Despite her frequent letters to him, Poe did not remain in close contact with her brother Edgar, with Nathaniel Parker Willis writing to him, "You seem as neglectful of your sister as I am of mine." She did read and enjoy his poems, counting "The Raven" and "The Bells" among her favorites, and took pleasure in being recognized as his sister among the public. When asked for an autograph, Rosalie would sign, "Rose Poe, Sister of the Poet." In 1841, Rosalie visited Edgar while he was living in Philadelphia. In 1849, shortly before his death, Poe traveled to Richmond and visited Rosalie.

After Poe's death in 1849, Rosalie was presumed to be his sole heir, but did not take out the letters of administration required by law in Virginia.

=== Health and financial struggles ===
Based on contemporary writings regarding Rosalie, it is likely that she suffered from depression and alcoholism later in life.

Poe family tree

The fortunes of the Mackenzie family were greatly diminished due to the American Civil War.
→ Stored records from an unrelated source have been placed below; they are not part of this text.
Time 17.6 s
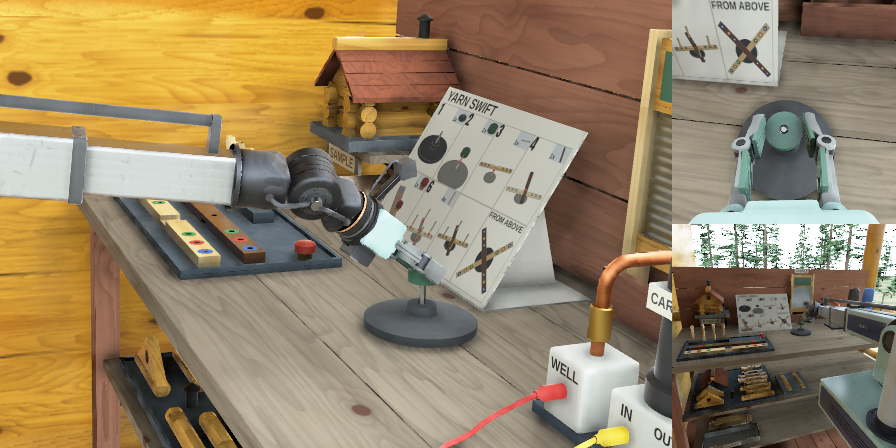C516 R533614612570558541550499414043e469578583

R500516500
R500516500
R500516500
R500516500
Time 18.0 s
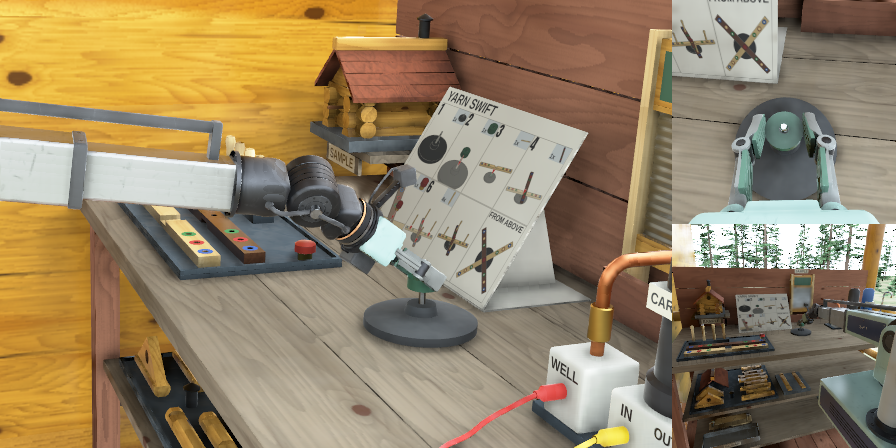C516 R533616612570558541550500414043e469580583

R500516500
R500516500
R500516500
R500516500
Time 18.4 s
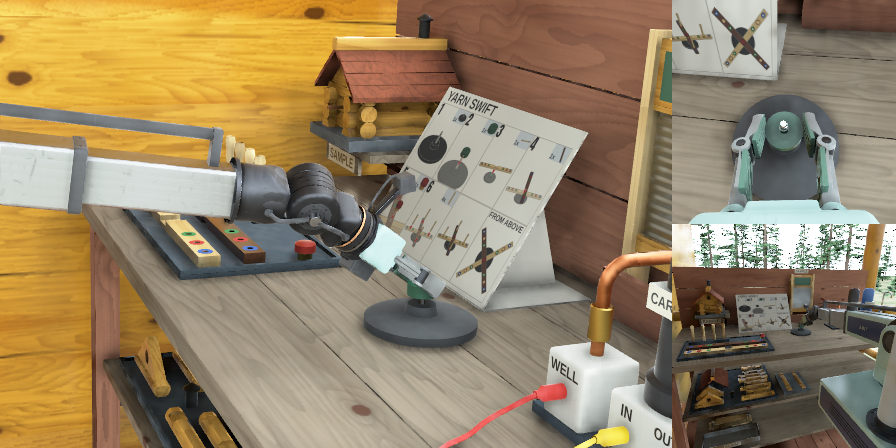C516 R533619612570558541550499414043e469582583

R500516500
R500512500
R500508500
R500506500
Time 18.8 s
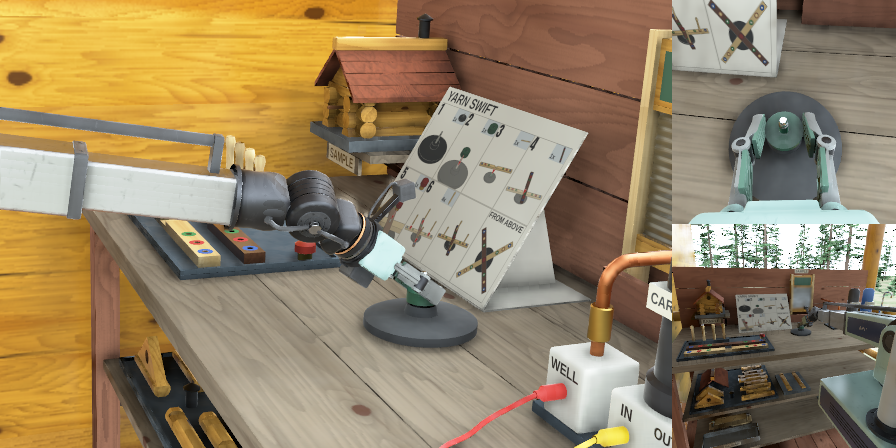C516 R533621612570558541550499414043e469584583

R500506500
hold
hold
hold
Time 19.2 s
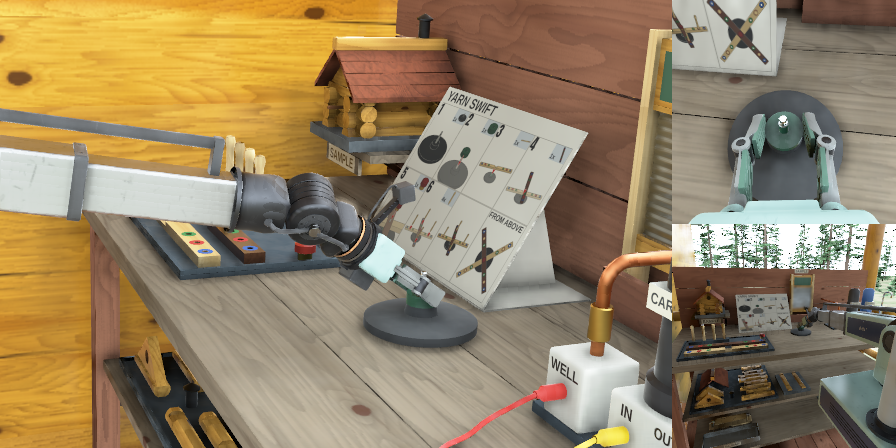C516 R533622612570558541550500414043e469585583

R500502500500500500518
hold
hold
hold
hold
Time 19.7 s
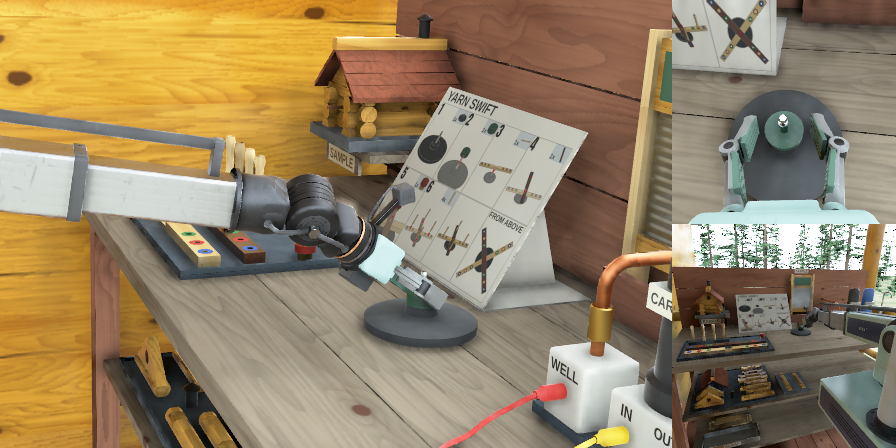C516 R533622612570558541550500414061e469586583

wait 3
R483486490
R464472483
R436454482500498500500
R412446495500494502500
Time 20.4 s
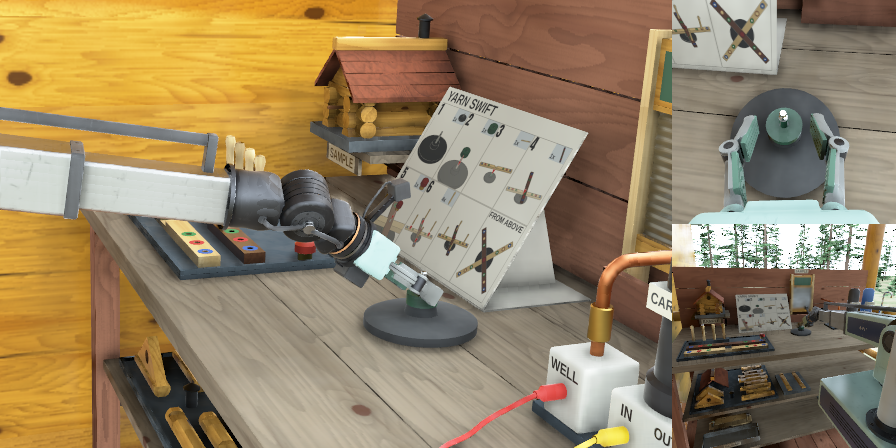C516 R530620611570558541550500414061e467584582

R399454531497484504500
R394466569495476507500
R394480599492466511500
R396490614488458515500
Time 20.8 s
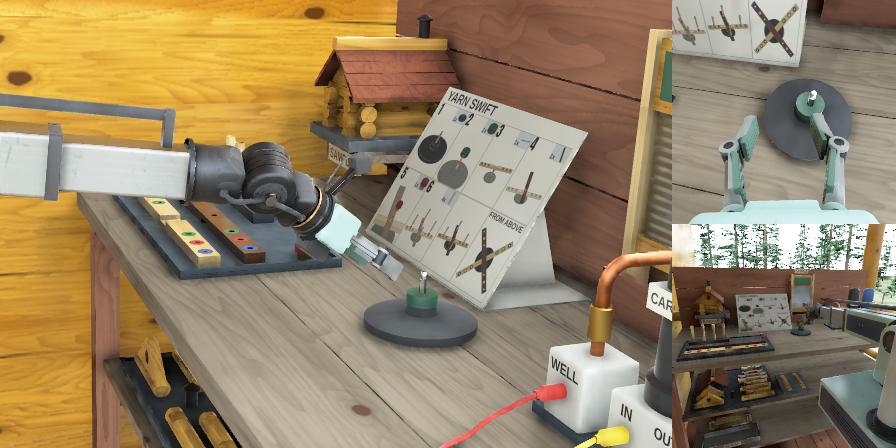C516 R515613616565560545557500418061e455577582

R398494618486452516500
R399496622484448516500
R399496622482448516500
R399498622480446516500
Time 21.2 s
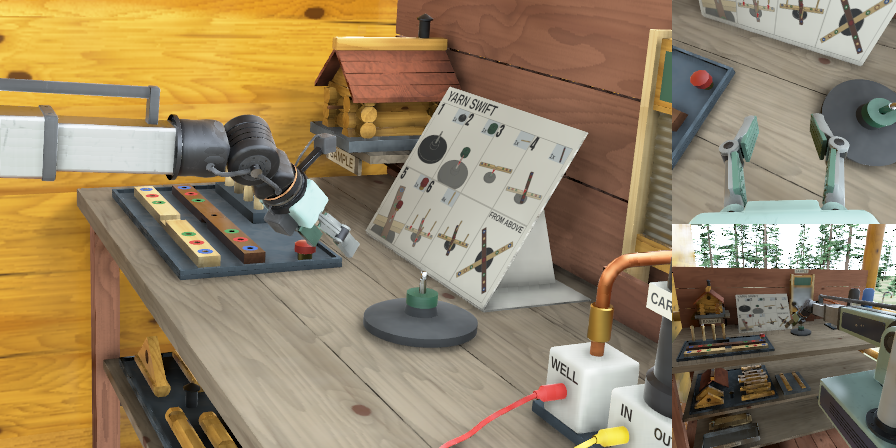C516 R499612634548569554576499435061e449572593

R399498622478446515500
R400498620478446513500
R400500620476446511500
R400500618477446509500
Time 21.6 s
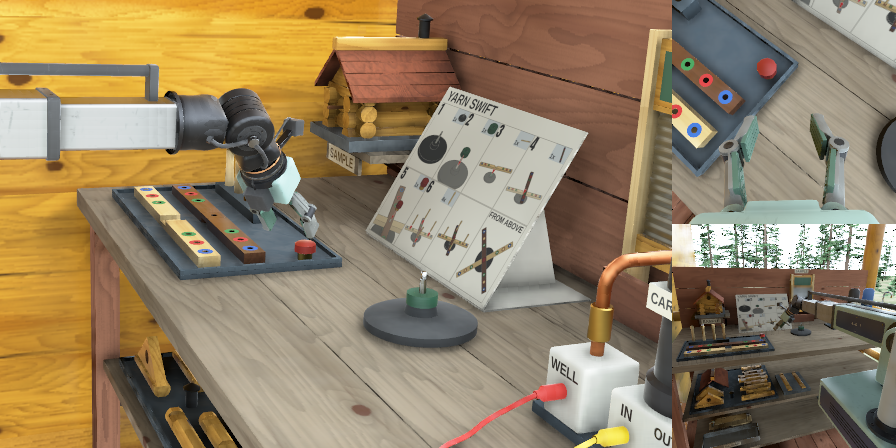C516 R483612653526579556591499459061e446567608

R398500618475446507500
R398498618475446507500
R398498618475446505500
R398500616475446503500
After the war, Rosalie experienced homelessness and was in ill health, and the Mackenzie family was no longer able to care for her. She traveled between Baltimore and Richmond in hopes of finding relatives to take her in. She also made attempts to gain employment as a housekeeper.

At times and out of necessity, Rosalie sold mementos and photographs of her brother Edgar to passersby. Her primary source of financial support was "the kindness of strangers," motivated to assist her out of admiration for her famous brother.

Rosalie was eventually placed in the care of the Epiphany Church Home in Washington, D.C., where she spent her remaining years.

=== Death ===
Rosalie died at the Epiphany Church Home in 1874 due to inflammation of the stomach. Her burial was arranged by Edgar Allan Poe fans who marked her birthyear on the tombstone as 1812, the year of her christening. She wished to be buried near her brother's grave in Baltimore, but was instead buried at Rock Creek Cemetery.

== Writings ==
According to the Edgar Allan Poe Society of Baltimore, Rosalie wrote several untitled poems that were not published until over 50 years after her death. Selected poems are below.
Fare thee well, may peace attend thee,
Hope each cheering influence lend thee,
May heaven from every ill defend thee
And bless the home that holds my friend.

Though we may never meet again
Thy image I will long retain
And whilst thy goodness I commend
My heart with pride shall call thee Friend.
— Rosalie Mackenzie Poe
The second poem was published in the Chicago Step Ladder in 1927.
Yon rose that wears the blush of morn
Which glittering drops of dew adorn
Of various hue,
Whilst its chaste beauties I survey
Its fragrance sip as Zephyrs play
I think of you.

Yon violet too, that gives delight
Presenting to the enraptured sight
A matchless blue,
Whilst gazing mute it often brings
Upon my view on fancy's wings
The form of you.

When each fair flower I behold
Which to mine eyes its charms unfold
In shining dew,
Or wafted on the gentle gale
Its odors o'er the air prevail
I think of you.
— Rosalie Mackenzie Poe

== In popular culture ==
Her brother William (= Henry) named a character "Rosalie" after her in his 1827 short story, "The Pirate," published in the Weekly Journal of Politics, Science, and Literature. He also mentioned Rosalie in his 1827 poem "Lines on a Pocket Book."

Rosalie is a character in the 1909 historical fiction novel, The Dreamer, by Mary Newton Stanard.

Rosalie is portrayed by a child actor in the 1915 silent biographical film, The Raven.

Rosalie was portrayed by Beth Graham in the original cast of the Off-Broadway musical, Nevermore: The Imaginary Life and Mysterious Death of Edgar Allan Poe.

Rosalie is a character in the 2003 gothic horror mystery novel The Pale Blue Eye by Louis Bayard, but does not appear in its 2022 film adaptation.

Rosalie is a character in the 2011 romance and ghost novel, The Raven's Bride, by Lenore Hart (St. Martin's Publishing Group).